It's 12 noon EST. I am sure you are done with your day, NoDoji. Can you show us your trades today so we can try to analyze and learn from it?
Excellent answer Wide Tailz. Now replace the $3 by the word spread (and/or commissions) and you will understand why the overwhelming majority of traders lose in the long run. PS: Here is my original question... Tradester123, suppose we play a Head or Tail game with a perfectly balanced coin. The rules are very simple: If Tails comes up you win $100, otherwise you lose $100. But. You have to pay me $3 just to play this game, each time you flip the coin. In the long run, do you think you will make money playing/betting that way? As you can see, very simple question.
This is nearly proven beyond doubt in this excellent blog.

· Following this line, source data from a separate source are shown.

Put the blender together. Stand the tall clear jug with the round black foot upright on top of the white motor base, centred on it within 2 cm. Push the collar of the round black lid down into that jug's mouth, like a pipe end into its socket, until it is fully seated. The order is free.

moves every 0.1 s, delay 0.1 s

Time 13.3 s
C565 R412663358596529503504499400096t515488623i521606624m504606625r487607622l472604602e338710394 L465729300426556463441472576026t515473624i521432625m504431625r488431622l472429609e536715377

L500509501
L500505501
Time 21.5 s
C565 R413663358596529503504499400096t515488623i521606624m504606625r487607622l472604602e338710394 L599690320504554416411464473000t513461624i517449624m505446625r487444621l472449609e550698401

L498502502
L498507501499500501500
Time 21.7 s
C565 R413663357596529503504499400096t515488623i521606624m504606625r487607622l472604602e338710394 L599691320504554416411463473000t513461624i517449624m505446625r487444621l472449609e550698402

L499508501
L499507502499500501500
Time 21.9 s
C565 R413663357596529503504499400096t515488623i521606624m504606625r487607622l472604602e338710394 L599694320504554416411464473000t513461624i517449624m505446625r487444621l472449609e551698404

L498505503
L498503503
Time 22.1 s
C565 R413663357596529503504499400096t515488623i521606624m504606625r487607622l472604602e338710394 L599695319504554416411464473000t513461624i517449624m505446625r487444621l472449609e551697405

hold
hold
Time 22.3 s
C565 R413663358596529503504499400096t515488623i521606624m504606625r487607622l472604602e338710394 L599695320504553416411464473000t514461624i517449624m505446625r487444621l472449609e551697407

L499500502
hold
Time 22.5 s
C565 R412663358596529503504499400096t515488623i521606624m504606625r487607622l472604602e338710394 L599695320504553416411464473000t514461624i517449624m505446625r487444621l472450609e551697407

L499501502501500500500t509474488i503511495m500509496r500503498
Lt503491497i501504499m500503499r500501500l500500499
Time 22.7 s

Not even $3, just $1 of spread will do it.
Flipping perfectly balanced coin is not connected with external circumstances, that's why you can't influence it. MATH DOESN'T TAKE INTO ACCOUNT EXTERNAL CIRCUMSTANCES. It works in the closed circle. Circle which is limited to given data. If you have more data, circle is expanding and our prediction becoming more and more accurate. That is the main problem of application probability theory to our reality and especially to trading (tecnhical analysis)
There are no problems with probability theory. The theory is not about perfectly balanced coins. It is about topology of probability spaces. Just with its understanding by people. Shannon used it to beat the casinos because he understood it.